Quand une certaine Feyrouz raconte le « troisième des Rahbani »

« Élias Rahbani a marqué de son empreinte la bande-son de nos vies », affirme la réalisatrice Feyrouz Serhal qui vient d’achever un long-métrage consacré au prolifique compositeur libanais. Un documentaire biographique qui sera projeté ce soir samedi 11 novembre, ainsi que vendredi prochain sur grand écran dans le cadre du Beirut Art Film Festival*.
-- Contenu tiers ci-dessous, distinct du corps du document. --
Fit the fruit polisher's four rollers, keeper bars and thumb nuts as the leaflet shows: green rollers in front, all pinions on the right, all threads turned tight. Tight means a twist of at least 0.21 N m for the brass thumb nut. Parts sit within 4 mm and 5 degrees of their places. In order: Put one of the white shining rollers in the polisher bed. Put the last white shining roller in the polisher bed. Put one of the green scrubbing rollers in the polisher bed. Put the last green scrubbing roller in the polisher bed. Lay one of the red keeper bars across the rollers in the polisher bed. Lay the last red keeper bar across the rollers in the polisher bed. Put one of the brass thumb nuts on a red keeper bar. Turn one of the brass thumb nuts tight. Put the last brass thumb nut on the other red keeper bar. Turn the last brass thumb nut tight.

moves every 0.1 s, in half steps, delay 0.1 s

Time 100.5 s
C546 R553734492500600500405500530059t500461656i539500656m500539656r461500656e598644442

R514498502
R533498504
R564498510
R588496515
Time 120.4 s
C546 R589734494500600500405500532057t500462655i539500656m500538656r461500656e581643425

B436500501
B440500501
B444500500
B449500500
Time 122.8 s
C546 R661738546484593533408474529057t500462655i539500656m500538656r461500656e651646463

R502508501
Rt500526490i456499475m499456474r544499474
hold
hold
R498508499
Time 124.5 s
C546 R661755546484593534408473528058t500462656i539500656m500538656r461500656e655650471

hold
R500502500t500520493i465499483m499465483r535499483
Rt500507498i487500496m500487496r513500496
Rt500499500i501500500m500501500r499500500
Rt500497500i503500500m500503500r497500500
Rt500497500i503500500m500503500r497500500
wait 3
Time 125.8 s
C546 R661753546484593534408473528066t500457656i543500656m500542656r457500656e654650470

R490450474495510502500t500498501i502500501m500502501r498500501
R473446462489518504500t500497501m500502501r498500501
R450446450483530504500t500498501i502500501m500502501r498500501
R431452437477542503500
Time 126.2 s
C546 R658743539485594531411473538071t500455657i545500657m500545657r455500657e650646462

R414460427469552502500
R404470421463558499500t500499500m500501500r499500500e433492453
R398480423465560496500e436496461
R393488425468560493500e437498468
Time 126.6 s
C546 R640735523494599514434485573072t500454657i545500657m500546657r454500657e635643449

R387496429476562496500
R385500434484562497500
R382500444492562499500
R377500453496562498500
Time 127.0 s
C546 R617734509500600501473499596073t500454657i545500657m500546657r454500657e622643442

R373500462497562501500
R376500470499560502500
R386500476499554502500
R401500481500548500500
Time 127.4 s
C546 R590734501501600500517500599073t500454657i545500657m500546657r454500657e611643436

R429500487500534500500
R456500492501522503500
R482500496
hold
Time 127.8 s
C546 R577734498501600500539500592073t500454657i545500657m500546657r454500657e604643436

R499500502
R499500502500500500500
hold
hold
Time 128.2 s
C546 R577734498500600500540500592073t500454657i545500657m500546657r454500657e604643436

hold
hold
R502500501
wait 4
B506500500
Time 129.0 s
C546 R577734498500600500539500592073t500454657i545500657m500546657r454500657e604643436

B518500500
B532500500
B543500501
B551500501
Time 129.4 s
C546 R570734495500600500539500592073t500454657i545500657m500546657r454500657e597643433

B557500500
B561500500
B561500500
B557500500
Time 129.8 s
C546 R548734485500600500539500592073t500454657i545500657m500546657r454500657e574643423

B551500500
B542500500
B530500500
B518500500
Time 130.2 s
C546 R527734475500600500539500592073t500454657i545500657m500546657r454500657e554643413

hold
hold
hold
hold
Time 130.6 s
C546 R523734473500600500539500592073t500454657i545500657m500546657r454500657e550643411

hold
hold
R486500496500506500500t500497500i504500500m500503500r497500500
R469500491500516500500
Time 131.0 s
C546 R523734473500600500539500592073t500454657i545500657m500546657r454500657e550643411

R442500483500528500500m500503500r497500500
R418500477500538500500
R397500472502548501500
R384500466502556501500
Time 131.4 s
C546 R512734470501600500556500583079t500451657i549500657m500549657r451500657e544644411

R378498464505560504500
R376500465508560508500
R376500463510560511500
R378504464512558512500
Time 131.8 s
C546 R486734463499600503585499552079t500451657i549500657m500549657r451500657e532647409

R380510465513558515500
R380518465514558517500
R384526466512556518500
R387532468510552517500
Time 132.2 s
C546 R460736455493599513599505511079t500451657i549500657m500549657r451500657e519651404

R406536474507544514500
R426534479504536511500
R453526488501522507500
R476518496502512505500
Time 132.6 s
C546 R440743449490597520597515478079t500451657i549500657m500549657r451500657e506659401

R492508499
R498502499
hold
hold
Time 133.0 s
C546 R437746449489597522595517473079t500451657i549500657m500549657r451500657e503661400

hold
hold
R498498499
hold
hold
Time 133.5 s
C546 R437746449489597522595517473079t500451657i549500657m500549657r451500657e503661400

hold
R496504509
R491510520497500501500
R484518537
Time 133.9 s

« Élias Rahbani, le troisième des Rahbani », mais surtout un compositeur aux mille facettes. Photo DR

« Que ce soit à travers ses innombrables compositions, ses mélodies, ses bandes-son de films et de publicités toutes entrées dans la mémoire collective, Élias Rahbani était très présent dans nos vies. Ses apparitions télévisées toujours enjouées, son attitude bienveillante, ses To’borné qu’il distillait spontanément à ses interlocuteurs l’avaient naturellement fait entrer dans le cœur de ses compatriotes. Comme pour beaucoup de Libanais, sa disparition soudaine en 2021 des suites du Covid-19 m’a beaucoup attristée. C’est à partir de là que Cynthia Choucair (à la tête de la boîte de production Road2Film) et moi-même avons eu le désir de lui consacrer un film hommage », confie à L’Orient-Le Jour Feyrouz Serhal. Un hommage intitulé Élias Rahbani Le troisième des Rahbani qui met en lumière la vie, la foisonnante carrière et l’héritage de ce compositeur libanais (1938-2021).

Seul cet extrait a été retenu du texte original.